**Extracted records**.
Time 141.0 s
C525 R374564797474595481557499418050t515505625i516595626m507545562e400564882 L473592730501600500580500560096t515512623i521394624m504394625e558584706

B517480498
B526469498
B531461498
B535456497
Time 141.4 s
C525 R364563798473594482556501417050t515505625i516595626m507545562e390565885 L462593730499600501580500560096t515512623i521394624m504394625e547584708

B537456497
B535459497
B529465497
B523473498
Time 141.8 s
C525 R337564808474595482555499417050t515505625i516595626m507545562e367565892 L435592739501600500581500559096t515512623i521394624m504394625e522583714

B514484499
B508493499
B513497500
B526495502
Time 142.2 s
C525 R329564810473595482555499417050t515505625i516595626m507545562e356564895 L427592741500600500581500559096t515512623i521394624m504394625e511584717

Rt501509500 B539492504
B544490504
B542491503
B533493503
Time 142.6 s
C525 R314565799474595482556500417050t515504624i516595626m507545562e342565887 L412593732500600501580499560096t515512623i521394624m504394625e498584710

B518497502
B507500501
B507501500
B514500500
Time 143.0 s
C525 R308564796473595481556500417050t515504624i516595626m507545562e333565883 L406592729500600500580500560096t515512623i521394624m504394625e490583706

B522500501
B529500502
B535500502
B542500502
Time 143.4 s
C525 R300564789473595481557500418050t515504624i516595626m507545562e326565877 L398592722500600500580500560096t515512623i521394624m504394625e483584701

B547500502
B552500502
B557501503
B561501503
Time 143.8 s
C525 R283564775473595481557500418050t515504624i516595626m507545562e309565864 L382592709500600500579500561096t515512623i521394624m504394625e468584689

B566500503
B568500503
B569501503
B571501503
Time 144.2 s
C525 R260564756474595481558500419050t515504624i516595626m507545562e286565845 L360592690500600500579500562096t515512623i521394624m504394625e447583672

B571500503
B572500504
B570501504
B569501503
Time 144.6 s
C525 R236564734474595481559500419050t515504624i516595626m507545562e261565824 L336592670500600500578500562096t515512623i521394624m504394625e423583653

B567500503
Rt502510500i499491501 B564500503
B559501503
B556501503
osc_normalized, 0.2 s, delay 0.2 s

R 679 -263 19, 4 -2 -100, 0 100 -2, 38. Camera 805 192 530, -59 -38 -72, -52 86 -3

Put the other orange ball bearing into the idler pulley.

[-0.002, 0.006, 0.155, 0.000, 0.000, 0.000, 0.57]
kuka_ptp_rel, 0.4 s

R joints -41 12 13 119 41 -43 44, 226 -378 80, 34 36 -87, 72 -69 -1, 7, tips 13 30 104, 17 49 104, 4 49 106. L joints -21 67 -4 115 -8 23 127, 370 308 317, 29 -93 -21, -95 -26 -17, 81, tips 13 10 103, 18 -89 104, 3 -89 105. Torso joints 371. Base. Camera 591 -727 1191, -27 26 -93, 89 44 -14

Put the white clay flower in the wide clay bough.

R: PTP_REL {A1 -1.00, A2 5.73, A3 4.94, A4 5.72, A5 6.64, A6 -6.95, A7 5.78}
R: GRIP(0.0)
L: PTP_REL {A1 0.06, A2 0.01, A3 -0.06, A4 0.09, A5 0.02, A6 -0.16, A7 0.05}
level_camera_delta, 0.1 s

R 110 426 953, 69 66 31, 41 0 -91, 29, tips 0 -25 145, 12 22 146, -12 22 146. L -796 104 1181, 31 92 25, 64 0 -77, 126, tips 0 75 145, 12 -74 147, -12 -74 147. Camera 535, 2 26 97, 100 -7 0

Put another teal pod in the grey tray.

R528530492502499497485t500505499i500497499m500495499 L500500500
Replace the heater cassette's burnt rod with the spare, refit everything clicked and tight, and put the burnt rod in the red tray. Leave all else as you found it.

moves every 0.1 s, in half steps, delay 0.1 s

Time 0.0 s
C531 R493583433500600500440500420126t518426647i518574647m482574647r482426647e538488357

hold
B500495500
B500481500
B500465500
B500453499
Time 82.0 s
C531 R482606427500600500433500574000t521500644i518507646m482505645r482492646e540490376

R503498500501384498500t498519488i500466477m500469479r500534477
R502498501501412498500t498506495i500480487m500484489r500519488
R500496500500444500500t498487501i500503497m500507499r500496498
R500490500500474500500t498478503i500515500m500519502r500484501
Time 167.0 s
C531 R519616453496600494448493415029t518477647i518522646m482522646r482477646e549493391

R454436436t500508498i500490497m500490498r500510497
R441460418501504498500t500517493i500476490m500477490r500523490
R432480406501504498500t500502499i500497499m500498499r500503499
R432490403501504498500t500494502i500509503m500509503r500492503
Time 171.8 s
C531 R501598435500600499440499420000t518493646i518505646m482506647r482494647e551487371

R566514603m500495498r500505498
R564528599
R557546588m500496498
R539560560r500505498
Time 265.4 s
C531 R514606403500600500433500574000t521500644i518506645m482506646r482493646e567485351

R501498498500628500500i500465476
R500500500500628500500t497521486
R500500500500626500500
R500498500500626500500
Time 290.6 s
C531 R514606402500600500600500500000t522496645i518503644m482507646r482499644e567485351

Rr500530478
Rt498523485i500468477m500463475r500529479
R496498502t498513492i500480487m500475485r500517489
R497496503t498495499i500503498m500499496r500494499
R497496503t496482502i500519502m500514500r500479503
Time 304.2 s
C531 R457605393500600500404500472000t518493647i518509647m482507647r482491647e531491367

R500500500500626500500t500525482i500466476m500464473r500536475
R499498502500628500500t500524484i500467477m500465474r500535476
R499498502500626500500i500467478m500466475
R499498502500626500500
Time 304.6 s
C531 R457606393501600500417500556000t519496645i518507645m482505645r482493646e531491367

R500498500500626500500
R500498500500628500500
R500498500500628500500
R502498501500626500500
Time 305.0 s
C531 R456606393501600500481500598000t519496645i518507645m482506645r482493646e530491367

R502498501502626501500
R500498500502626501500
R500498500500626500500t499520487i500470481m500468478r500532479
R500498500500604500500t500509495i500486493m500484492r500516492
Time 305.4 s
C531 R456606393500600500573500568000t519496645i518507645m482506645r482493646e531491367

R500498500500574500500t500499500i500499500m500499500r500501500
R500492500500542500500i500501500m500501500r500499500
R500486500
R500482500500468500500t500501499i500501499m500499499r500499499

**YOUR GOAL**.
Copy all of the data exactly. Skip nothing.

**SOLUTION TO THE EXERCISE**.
Time 141.0 s
C525 R374564797474595481557499418050t515505625i516595626m507545562e400564882 L473592730501600500580500560096t515512623i521394624m504394625e558584706

B517480498
B526469498
B531461498
B535456497
Time 141.4 s
C525 R364563798473594482556501417050t515505625i516595626m507545562e390565885 L462593730499600501580500560096t515512623i521394624m504394625e547584708

B537456497
B535459497
B529465497
B523473498
Time 141.8 s
C525 R337564808474595482555499417050t515505625i516595626m507545562e367565892 L435592739501600500581500559096t515512623i521394624m504394625e522583714

B514484499
B508493499
B513497500
B526495502
Time 142.2 s
C525 R329564810473595482555499417050t515505625i516595626m507545562e356564895 L427592741500600500581500559096t515512623i521394624m504394625e511584717

Rt501509500 B539492504
B544490504
B542491503
B533493503
Time 142.6 s
C525 R314565799474595482556500417050t515504624i516595626m507545562e342565887 L412593732500600501580499560096t515512623i521394624m504394625e498584710

B518497502
B507500501
B507501500
B514500500
Time 143.0 s
C525 R308564796473595481556500417050t515504624i516595626m507545562e333565883 L406592729500600500580500560096t515512623i521394624m504394625e490583706

B522500501
B529500502
B535500502
B542500502
Time 143.4 s
C525 R300564789473595481557500418050t515504624i516595626m507545562e326565877 L398592722500600500580500560096t515512623i521394624m504394625e483584701

B547500502
B552500502
B557501503
B561501503
Time 143.8 s
C525 R283564775473595481557500418050t515504624i516595626m507545562e309565864 L382592709500600500579500561096t515512623i521394624m504394625e468584689

B566500503
B568500503
B569501503
B571501503
Time 144.2 s
C525 R260564756474595481558500419050t515504624i516595626m507545562e286565845 L360592690500600500579500562096t515512623i521394624m504394625e447583672

B571500503
B572500504
B570501504
B569501503
Time 144.6 s
C525 R236564734474595481559500419050t515504624i516595626m507545562e261565824 L336592670500600500578500562096t515512623i521394624m504394625e423583653

B567500503
Rt502510500i499491501 B564500503
B559501503
B556501503
osc_normalized, 0.2 s, delay 0.2 s

R 679 -263 19, 4 -2 -100, 0 100 -2, 38. Camera 805 192 530, -59 -38 -72, -52 86 -3

Put the other orange ball bearing into the idler pulley.

[-0.002, 0.006, 0.155, 0.000, 0.000, 0.000, 0.57]
kuka_ptp_rel, 0.4 s

R joints -41 12 13 119 41 -43 44, 226 -378 80, 34 36 -87, 72 -69 -1, 7, tips 13 30 104, 17 49 104, 4 49 106. L joints -21 67 -4 115 -8 23 127, 370 308 317, 29 -93 -21, -95 -26 -17, 81, tips 13 10 103, 18 -89 104, 3 -89 105. Torso joints 371. Base. Camera 591 -727 1191, -27 26 -93, 89 44 -14

Put the white clay flower in the wide clay bough.

R: PTP_REL {A1 -1.00, A2 5.73, A3 4.94, A4 5.72, A5 6.64, A6 -6.95, A7 5.78}
R: GRIP(0.0)
L: PTP_REL {A1 0.06, A2 0.01, A3 -0.06, A4 0.09, A5 0.02, A6 -0.16, A7 0.05}
level_camera_delta, 0.1 s

R 110 426 953, 69 66 31, 41 0 -91, 29, tips 0 -25 145, 12 22 146, -12 22 146. L -796 104 1181, 31 92 25, 64 0 -77, 126, tips 0 75 145, 12 -74 147, -12 -74 147. Camera 535, 2 26 97, 100 -7 0

Put another teal pod in the grey tray.

R528530492502499497485t500505499i500497499m500495499 L500500500
Replace the heater cassette's burnt rod with the spare, refit everything clicked and tight, and put the burnt rod in the red tray. Leave all else as you found it.

moves every 0.1 s, in half steps, delay 0.1 s

Time 0.0 s
C531 R493583433500600500440500420126t518426647i518574647m482574647r482426647e538488357

hold
B500495500
B500481500
B500465500
B500453499
Time 82.0 s
C531 R482606427500600500433500574000t521500644i518507646m482505645r482492646e540490376

R503498500501384498500t498519488i500466477m500469479r500534477
R502498501501412498500t498506495i500480487m500484489r500519488
R500496500500444500500t498487501i500503497m500507499r500496498
R500490500500474500500t498478503i500515500m500519502r500484501
Time 167.0 s
C531 R519616453496600494448493415029t518477647i518522646m482522646r482477646e549493391

R454436436t500508498i500490497m500490498r500510497
R441460418501504498500t500517493i500476490m500477490r500523490
R432480406501504498500t500502499i500497499m500498499r500503499
R432490403501504498500t500494502i500509503m500509503r500492503
Time 171.8 s
C531 R501598435500600499440499420000t518493646i518505646m482506647r482494647e551487371

R566514603m500495498r500505498
R564528599
R557546588m500496498
R539560560r500505498
Time 265.4 s
C531 R514606403500600500433500574000t521500644i518506645m482506646r482493646e567485351

R501498498500628500500i500465476
R500500500500628500500t497521486
R500500500500626500500
R500498500500626500500
Time 290.6 s
C531 R514606402500600500600500500000t522496645i518503644m482507646r482499644e567485351

Rr500530478
Rt498523485i500468477m500463475r500529479
R496498502t498513492i500480487m500475485r500517489
R497496503t498495499i500503498m500499496r500494499
R497496503t496482502i500519502m500514500r500479503
Time 304.2 s
C531 R457605393500600500404500472000t518493647i518509647m482507647r482491647e531491367

R500500500500626500500t500525482i500466476m500464473r500536475
R499498502500628500500t500524484i500467477m500465474r500535476
R499498502500626500500i500467478m500466475
R499498502500626500500
Time 304.6 s
C531 R457606393501600500417500556000t519496645i518507645m482505645r482493646e531491367

R500498500500626500500
R500498500500628500500
R500498500500628500500
R502498501500626500500
Time 305.0 s
C531 R456606393501600500481500598000t519496645i518507645m482506645r482493646e530491367

R502498501502626501500
R500498500502626501500
R500498500500626500500t499520487i500470481m500468478r500532479
R500498500500604500500t500509495i500486493m500484492r500516492
Time 305.4 s
C531 R456606393500600500573500568000t519496645i518507645m482506645r482493646e531491367

R500498500500574500500t500499500i500499500m500499500r500501500
R500492500500542500500i500501500m500501500r500499500
R500486500
R500482500500468500500t500501499i500501499m500499499r500499499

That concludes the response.